For a second, I forgot how to breathe. Not because of what he said, but because of the way he said it—like my words had shifted something in him. Like maybe I hadn’t spilled my guts into the quiet for nothing.
The air between us felt heavier and lighter at the same time, like the start of a summer storm you almost hope will break.
“You don’t even know me,” I said, my voice quieter than I wanted it to be. “Well, not really.”
His gaze didn’t waver. “I know enough to want to know more.”
And there it was again—that heat behind my ribs. That damn flicker that kept showing up around him. I hated how good it felt. How easy it was to let it in. How impossible it was to let it go.

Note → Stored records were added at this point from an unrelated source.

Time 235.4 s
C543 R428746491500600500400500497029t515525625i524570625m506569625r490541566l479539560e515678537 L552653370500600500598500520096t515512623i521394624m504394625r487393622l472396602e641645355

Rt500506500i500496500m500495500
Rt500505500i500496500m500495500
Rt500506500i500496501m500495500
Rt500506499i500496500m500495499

Malcolm’s gaze stayed on mine, anchored and present in a way that made it hard to look away. This silence wasn’t accidental. We were both here in it, together, because we wanted to be.
I shifted slightly, turning toward him. My knee brushed his thigh.
“I don’t know how to do this. I’ve never had much of a plan. Just… hung close to Garrett and hoped I’d figure myself out along the way.”